Mechanism of Isomerization in the Cationic Polymerization of Isobutylene

The complex mechanism of the carbocationic rearrangements leading to a variety of olefin (exo-, endo-, tri-, and tetra-substituted) end groups in the cationic polymerization of isobutylene (IB) catalyzed by ethylaluminum dichloride (EtAlCl2) in nonpolar solvents in the temperature range of -40 to 25 degrees C was studied by model ionization experiments employing poly(isobutylene chloride) (PIB-Cl) of low molecular weight (M-n similar to 1000-2000) obtained by living cationic polymerization. Ionizations were performed with EtAlCl2 in hydrocarbon media to mimic a conventional cationic polymerization of IB, but in the presence of a proton trap to suppress reprotonation of the first formed olefin and subsequent decomposition of the resulting PIB cation.
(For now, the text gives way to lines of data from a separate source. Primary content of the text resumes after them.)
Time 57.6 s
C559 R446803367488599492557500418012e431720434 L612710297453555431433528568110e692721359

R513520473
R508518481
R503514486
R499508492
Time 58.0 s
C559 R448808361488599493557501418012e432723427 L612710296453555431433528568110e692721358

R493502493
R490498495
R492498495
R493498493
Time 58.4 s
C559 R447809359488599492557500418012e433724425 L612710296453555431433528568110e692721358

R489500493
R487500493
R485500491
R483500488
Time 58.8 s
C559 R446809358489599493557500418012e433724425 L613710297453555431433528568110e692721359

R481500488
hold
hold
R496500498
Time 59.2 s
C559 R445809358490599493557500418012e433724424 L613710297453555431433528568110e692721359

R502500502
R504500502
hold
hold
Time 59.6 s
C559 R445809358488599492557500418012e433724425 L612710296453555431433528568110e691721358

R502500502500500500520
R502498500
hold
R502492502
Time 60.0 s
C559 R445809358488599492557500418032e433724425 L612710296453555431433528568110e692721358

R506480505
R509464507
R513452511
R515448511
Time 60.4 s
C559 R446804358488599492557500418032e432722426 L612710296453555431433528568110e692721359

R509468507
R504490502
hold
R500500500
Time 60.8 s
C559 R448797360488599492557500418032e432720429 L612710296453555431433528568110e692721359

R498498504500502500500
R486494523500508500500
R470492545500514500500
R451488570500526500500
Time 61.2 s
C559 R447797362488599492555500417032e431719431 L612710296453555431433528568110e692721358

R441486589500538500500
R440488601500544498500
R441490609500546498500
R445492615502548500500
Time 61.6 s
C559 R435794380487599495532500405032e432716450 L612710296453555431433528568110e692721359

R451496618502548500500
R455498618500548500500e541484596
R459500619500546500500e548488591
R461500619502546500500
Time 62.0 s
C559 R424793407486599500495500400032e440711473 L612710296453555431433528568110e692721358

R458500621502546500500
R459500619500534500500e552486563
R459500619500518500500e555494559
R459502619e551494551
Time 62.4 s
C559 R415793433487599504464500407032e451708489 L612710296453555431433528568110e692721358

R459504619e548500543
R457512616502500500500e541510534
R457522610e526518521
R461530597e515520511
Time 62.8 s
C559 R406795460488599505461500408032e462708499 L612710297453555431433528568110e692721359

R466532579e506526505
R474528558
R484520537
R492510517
In the absence of a proton trap, ionization of PIB-Cl resulted in about 70% of tri-substituted olefin end groups in the studied temperature range. The exo and endo olefin end-group content was negligible. MALDI and APPI TOP MS indicated that the tri-substituted PIB olefins contained irregular carbon numbers, suggesting chain scission. Ionizations carried out in the presence of the proton trap 2,6-di-tert-butylpyridine (DTBP) at 0 and -40 degrees C also gave mainly the tri-substituted olefin; however, at 25 degrees C only exo-, endo-, and tetra-substituted olefins were formed with regular carbon numbers. Ionization of PIBd8(IB)(n)-Cl with n = 1-6 showed that on average 4 IB units are cleaved at -40 degrees C, which suggests that the tri-substituted olefins are formed by backbiting via hydride transfer followed by chain scission. A mechanism is proposed to account for the olefin structures involving a sterically hindered cation arising via hydride and methyde shifts, which either eliminates a proton to yield the tetra-substituted olefin or undergoes a distant hydride shift by backbiting followed by a methyde shift and chain scission to yield the tri-substituted olefin of irregular carbon number.